Doud v. Yellow Cab of Reno, Inc.
3:13-cv-00664
D. Nev.Sep 18, 2015Background
- Plaintiffs James and Melodie Doud sued Yellow Cab under the ADA; Yellow Cab asserted as its 25th affirmative defense that James Doud was an independent contractor, not an employee, barring ADA recovery.
- The Douds moved for partial summary judgment on that affirmative defense; briefing occurred in 2014.
- On March 30, 2015 the court granted summary judgment for the Douds on the 25th affirmative defense, finding Doud was an employee under applicable law.
- Nearly six months later, Yellow Cab filed a motion for reconsideration arguing the court should have applied Nevada law to the employment status question and that the issue should have been left to a jury.
- The court treated the motion as one for reconsideration of an interlocutory order and evaluated whether there was newly discovered evidence, clear error, manifest injustice, or intervening change in controlling law.

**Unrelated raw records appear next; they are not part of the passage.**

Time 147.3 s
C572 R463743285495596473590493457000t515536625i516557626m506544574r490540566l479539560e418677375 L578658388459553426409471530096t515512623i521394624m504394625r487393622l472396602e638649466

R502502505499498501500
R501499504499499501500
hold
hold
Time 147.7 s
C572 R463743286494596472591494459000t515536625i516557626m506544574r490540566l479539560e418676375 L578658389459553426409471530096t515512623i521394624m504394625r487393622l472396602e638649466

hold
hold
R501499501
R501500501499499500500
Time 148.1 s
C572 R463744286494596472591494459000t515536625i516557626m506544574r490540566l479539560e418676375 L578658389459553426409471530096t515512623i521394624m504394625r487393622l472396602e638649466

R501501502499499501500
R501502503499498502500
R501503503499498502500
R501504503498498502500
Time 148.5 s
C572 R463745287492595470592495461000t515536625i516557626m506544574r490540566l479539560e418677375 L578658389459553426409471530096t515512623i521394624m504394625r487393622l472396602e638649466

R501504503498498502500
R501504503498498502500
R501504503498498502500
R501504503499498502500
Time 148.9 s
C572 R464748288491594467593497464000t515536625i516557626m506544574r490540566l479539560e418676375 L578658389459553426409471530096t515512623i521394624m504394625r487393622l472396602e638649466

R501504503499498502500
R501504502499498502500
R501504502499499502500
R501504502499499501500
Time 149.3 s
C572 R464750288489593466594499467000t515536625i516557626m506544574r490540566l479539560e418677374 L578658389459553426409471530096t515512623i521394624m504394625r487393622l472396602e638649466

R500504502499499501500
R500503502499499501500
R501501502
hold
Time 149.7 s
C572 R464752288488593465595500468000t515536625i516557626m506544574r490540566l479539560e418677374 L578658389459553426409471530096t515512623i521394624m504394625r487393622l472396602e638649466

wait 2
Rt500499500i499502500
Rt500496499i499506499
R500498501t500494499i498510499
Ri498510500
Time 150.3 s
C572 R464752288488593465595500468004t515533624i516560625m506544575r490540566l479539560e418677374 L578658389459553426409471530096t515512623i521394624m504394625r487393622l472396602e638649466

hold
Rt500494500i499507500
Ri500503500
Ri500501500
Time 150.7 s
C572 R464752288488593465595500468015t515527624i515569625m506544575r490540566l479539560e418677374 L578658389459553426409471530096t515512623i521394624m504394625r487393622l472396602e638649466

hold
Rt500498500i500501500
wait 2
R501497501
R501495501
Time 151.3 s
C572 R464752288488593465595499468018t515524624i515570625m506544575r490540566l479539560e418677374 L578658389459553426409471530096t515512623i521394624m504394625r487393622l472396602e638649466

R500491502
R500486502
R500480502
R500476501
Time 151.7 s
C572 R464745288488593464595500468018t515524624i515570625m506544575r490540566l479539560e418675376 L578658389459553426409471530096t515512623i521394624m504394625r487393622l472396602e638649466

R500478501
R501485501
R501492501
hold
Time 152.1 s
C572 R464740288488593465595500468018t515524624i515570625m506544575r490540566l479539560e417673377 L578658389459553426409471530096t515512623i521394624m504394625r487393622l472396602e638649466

- The court denied reconsideration, holding (1) federal common-law agency principles govern the employee/independent-contractor determination under the ADA and (2) no genuine dispute of material fact existed that would require sending the issue to a jury.
Issues
| Issue | Plaintiff's Argument | Defendant's Argument | Held |
|---|---|---|---|
| Governing law for employee vs. independent contractor determination | Federal law applies because ADA defines "employee" and federal common-law agency governs that definition | Nevada contract law should control because the parties executed a Nevada contract labeling Doud an independent contractor | Federal common-law agency principles govern the inquiry; applying them was correct |
| Whether the contractual label controls employment status | Contract language suggesting independent-contractor status is a factor but not dispositive under federal agency law | The signed agreement labeling Doud an independent contractor should be determinative under state contract law | The contract was a factor favoring contractor status but other federal-agency factors tipped toward employee status; contract label not dispositive |
| Whether determination must be reserved for a jury | The court could decide as a matter of law because no material facts were genuinely disputed | The question is typically one of fact and should go to a jury | Court found no genuine factual dispute on the material factors and properly resolved status as a matter of law |
| Basis for reconsideration | N/A (plaintiffs opposed reconsideration implicitly) | Reconsideration warranted due to alleged legal error in choice of law and need for jury resolution | Motion for reconsideration denied; no showing of clear error, new evidence, or change in controlling law |
Key Cases Cited
- City of Los Angeles, Harbor Div. v. Santa Monica Baykeeper, 254 F.3d 882 (9th Cir. 2001) (district court's inherent power to reconsider interlocutory orders)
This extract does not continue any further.